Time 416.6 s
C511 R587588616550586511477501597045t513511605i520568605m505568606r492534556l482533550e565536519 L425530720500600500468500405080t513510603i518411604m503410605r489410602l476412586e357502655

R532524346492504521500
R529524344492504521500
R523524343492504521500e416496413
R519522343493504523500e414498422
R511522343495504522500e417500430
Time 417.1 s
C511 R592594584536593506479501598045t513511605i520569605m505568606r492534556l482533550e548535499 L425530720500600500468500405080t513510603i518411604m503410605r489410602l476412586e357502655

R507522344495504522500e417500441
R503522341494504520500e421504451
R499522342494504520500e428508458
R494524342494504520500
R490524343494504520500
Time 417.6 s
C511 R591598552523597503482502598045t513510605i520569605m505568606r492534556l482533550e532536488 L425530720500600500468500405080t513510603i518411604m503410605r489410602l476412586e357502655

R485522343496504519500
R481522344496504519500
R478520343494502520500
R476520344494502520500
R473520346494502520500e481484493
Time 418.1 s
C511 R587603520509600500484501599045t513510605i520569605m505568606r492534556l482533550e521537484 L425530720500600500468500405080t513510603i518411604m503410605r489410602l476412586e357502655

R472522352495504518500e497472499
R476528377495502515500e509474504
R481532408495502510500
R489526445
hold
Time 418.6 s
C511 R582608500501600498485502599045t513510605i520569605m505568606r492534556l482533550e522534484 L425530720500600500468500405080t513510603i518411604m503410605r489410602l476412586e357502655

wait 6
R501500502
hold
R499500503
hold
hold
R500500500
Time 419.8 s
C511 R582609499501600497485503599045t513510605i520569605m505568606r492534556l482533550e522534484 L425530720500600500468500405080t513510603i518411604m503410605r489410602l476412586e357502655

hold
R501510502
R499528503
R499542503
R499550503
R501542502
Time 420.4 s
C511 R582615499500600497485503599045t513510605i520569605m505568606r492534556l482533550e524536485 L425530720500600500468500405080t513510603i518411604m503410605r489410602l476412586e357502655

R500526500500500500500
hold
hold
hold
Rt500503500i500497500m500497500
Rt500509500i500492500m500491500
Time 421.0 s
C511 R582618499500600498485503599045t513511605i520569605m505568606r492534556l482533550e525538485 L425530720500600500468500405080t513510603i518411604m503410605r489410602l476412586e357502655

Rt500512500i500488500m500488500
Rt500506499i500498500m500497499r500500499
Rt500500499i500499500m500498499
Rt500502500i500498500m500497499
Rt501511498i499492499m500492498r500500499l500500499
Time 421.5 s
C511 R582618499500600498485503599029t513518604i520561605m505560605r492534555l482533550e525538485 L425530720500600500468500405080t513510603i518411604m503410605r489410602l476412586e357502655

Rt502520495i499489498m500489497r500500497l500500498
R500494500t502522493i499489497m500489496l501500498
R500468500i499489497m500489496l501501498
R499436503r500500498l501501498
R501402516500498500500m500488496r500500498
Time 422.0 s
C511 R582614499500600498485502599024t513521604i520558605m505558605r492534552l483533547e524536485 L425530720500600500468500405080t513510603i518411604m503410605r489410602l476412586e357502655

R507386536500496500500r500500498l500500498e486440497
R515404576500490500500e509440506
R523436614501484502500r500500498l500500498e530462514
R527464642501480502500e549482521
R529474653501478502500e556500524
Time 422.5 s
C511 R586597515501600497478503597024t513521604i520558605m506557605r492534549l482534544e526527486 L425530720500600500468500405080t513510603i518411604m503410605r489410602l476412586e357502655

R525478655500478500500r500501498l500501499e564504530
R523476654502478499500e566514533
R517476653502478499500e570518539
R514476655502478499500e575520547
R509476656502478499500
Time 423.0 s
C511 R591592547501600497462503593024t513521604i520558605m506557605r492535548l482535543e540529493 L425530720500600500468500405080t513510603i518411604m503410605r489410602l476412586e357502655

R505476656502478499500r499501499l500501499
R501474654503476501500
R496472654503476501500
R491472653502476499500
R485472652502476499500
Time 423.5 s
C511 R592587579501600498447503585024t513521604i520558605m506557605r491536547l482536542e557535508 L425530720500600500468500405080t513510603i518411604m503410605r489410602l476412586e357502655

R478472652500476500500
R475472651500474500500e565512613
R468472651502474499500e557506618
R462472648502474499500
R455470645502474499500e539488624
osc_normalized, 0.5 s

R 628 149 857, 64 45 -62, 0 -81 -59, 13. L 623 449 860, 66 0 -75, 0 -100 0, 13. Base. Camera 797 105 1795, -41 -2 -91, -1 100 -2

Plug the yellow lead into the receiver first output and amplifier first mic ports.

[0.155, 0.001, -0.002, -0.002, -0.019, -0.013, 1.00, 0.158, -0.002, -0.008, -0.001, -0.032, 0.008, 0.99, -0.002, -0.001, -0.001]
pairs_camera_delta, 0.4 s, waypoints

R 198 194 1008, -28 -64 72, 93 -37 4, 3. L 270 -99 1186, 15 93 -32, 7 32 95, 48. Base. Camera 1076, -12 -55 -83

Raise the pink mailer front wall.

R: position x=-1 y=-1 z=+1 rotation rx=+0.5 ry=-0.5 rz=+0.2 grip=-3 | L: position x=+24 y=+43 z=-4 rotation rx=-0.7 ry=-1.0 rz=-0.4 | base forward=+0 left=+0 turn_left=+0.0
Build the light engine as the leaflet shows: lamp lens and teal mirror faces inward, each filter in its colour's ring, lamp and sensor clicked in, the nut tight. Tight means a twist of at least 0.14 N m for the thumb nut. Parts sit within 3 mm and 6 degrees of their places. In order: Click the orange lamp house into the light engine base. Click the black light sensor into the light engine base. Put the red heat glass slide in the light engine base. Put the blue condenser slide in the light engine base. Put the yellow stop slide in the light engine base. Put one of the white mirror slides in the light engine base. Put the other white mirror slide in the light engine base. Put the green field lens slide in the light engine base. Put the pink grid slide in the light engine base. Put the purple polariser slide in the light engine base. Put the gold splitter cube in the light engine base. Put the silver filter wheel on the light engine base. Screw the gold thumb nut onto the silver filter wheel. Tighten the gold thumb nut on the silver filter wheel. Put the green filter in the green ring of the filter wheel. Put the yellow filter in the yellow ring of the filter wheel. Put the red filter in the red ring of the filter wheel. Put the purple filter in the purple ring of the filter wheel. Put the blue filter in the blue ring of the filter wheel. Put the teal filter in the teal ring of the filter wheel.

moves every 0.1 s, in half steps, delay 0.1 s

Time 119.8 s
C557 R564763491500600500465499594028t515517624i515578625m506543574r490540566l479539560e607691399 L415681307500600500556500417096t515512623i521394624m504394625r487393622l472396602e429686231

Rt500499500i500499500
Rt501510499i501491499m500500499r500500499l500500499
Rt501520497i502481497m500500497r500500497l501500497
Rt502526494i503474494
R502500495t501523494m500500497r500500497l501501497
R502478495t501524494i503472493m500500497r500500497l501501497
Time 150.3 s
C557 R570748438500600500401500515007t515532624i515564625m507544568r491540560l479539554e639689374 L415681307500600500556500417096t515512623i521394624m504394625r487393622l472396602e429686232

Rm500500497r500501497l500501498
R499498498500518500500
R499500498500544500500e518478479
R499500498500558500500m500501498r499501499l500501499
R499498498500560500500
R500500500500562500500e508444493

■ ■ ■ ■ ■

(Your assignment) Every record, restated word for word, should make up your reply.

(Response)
Time 416.6 s
C511 R587588616550586511477501597045t513511605i520568605m505568606r492534556l482533550e565536519 L425530720500600500468500405080t513510603i518411604m503410605r489410602l476412586e357502655

R532524346492504521500
R529524344492504521500
R523524343492504521500e416496413
R519522343493504523500e414498422
R511522343495504522500e417500430
Time 417.1 s
C511 R592594584536593506479501598045t513511605i520569605m505568606r492534556l482533550e548535499 L425530720500600500468500405080t513510603i518411604m503410605r489410602l476412586e357502655

R507522344495504522500e417500441
R503522341494504520500e421504451
R499522342494504520500e428508458
R494524342494504520500
R490524343494504520500
Time 417.6 s
C511 R591598552523597503482502598045t513510605i520569605m505568606r492534556l482533550e532536488 L425530720500600500468500405080t513510603i518411604m503410605r489410602l476412586e357502655

R485522343496504519500
R481522344496504519500
R478520343494502520500
R476520344494502520500
R473520346494502520500e481484493
Time 418.1 s
C511 R587603520509600500484501599045t513510605i520569605m505568606r492534556l482533550e521537484 L425530720500600500468500405080t513510603i518411604m503410605r489410602l476412586e357502655

R472522352495504518500e497472499
R476528377495502515500e509474504
R481532408495502510500
R489526445
hold
Time 418.6 s
C511 R582608500501600498485502599045t513510605i520569605m505568606r492534556l482533550e522534484 L425530720500600500468500405080t513510603i518411604m503410605r489410602l476412586e357502655

wait 6
R501500502
hold
R499500503
hold
hold
R500500500
Time 419.8 s
C511 R582609499501600497485503599045t513510605i520569605m505568606r492534556l482533550e522534484 L425530720500600500468500405080t513510603i518411604m503410605r489410602l476412586e357502655

hold
R501510502
R499528503
R499542503
R499550503
R501542502
Time 420.4 s
C511 R582615499500600497485503599045t513510605i520569605m505568606r492534556l482533550e524536485 L425530720500600500468500405080t513510603i518411604m503410605r489410602l476412586e357502655

R500526500500500500500
hold
hold
hold
Rt500503500i500497500m500497500
Rt500509500i500492500m500491500
Time 421.0 s
C511 R582618499500600498485503599045t513511605i520569605m505568606r492534556l482533550e525538485 L425530720500600500468500405080t513510603i518411604m503410605r489410602l476412586e357502655

Rt500512500i500488500m500488500
Rt500506499i500498500m500497499r500500499
Rt500500499i500499500m500498499
Rt500502500i500498500m500497499
Rt501511498i499492499m500492498r500500499l500500499
Time 421.5 s
C511 R582618499500600498485503599029t513518604i520561605m505560605r492534555l482533550e525538485 L425530720500600500468500405080t513510603i518411604m503410605r489410602l476412586e357502655

Rt502520495i499489498m500489497r500500497l500500498
R500494500t502522493i499489497m500489496l501500498
R500468500i499489497m500489496l501501498
R499436503r500500498l501501498
R501402516500498500500m500488496r500500498
Time 422.0 s
C511 R582614499500600498485502599024t513521604i520558605m505558605r492534552l483533547e524536485 L425530720500600500468500405080t513510603i518411604m503410605r489410602l476412586e357502655

R507386536500496500500r500500498l500500498e486440497
R515404576500490500500e509440506
R523436614501484502500r500500498l500500498e530462514
R527464642501480502500e549482521
R529474653501478502500e556500524
Time 422.5 s
C511 R586597515501600497478503597024t513521604i520558605m506557605r492534549l482534544e526527486 L425530720500600500468500405080t513510603i518411604m503410605r489410602l476412586e357502655

R525478655500478500500r500501498l500501499e564504530
R523476654502478499500e566514533
R517476653502478499500e570518539
R514476655502478499500e575520547
R509476656502478499500
Time 423.0 s
C511 R591592547501600497462503593024t513521604i520558605m506557605r492535548l482535543e540529493 L425530720500600500468500405080t513510603i518411604m503410605r489410602l476412586e357502655

R505476656502478499500r499501499l500501499
R501474654503476501500
R496472654503476501500
R491472653502476499500
R485472652502476499500
Time 423.5 s
C511 R592587579501600498447503585024t513521604i520558605m506557605r491536547l482536542e557535508 L425530720500600500468500405080t513510603i518411604m503410605r489410602l476412586e357502655

R478472652500476500500
R475472651500474500500e565512613
R468472651502474499500e557506618
R462472648502474499500
R455470645502474499500e539488624
osc_normalized, 0.5 s

R 628 149 857, 64 45 -62, 0 -81 -59, 13. L 623 449 860, 66 0 -75, 0 -100 0, 13. Base. Camera 797 105 1795, -41 -2 -91, -1 100 -2

Plug the yellow lead into the receiver first output and amplifier first mic ports.

[0.155, 0.001, -0.002, -0.002, -0.019, -0.013, 1.00, 0.158, -0.002, -0.008, -0.001, -0.032, 0.008, 0.99, -0.002, -0.001, -0.001]
pairs_camera_delta, 0.4 s, waypoints

R 198 194 1008, -28 -64 72, 93 -37 4, 3. L 270 -99 1186, 15 93 -32, 7 32 95, 48. Base. Camera 1076, -12 -55 -83

Raise the pink mailer front wall.

R: position x=-1 y=-1 z=+1 rotation rx=+0.5 ry=-0.5 rz=+0.2 grip=-3 | L: position x=+24 y=+43 z=-4 rotation rx=-0.7 ry=-1.0 rz=-0.4 | base forward=+0 left=+0 turn_left=+0.0
Build the light engine as the leaflet shows: lamp lens and teal mirror faces inward, each filter in its colour's ring, lamp and sensor clicked in, the nut tight. Tight means a twist of at least 0.14 N m for the thumb nut. Parts sit within 3 mm and 6 degrees of their places. In order: Click the orange lamp house into the light engine base. Click the black light sensor into the light engine base. Put the red heat glass slide in the light engine base. Put the blue condenser slide in the light engine base. Put the yellow stop slide in the light engine base. Put one of the white mirror slides in the light engine base. Put the other white mirror slide in the light engine base. Put the green field lens slide in the light engine base. Put the pink grid slide in the light engine base. Put the purple polariser slide in the light engine base. Put the gold splitter cube in the light engine base. Put the silver filter wheel on the light engine base. Screw the gold thumb nut onto the silver filter wheel. Tighten the gold thumb nut on the silver filter wheel. Put the green filter in the green ring of the filter wheel. Put the yellow filter in the yellow ring of the filter wheel. Put the red filter in the red ring of the filter wheel. Put the purple filter in the purple ring of the filter wheel. Put the blue filter in the blue ring of the filter wheel. Put the teal filter in the teal ring of the filter wheel.

moves every 0.1 s, in half steps, delay 0.1 s

Time 119.8 s
C557 R564763491500600500465499594028t515517624i515578625m506543574r490540566l479539560e607691399 L415681307500600500556500417096t515512623i521394624m504394625r487393622l472396602e429686231

Rt500499500i500499500
Rt501510499i501491499m500500499r500500499l500500499
Rt501520497i502481497m500500497r500500497l501500497
Rt502526494i503474494
R502500495t501523494m500500497r500500497l501501497
R502478495t501524494i503472493m500500497r500500497l501501497
Time 150.3 s
C557 R570748438500600500401500515007t515532624i515564625m507544568r491540560l479539554e639689374 L415681307500600500556500417096t515512623i521394624m504394625r487393622l472396602e429686232

Rm500500497r500501497l500501498
R499498498500518500500
R499500498500544500500e518478479
R499500498500558500500m500501498r499501499l500501499
R499498498500560500500
R500500500500562500500e508444493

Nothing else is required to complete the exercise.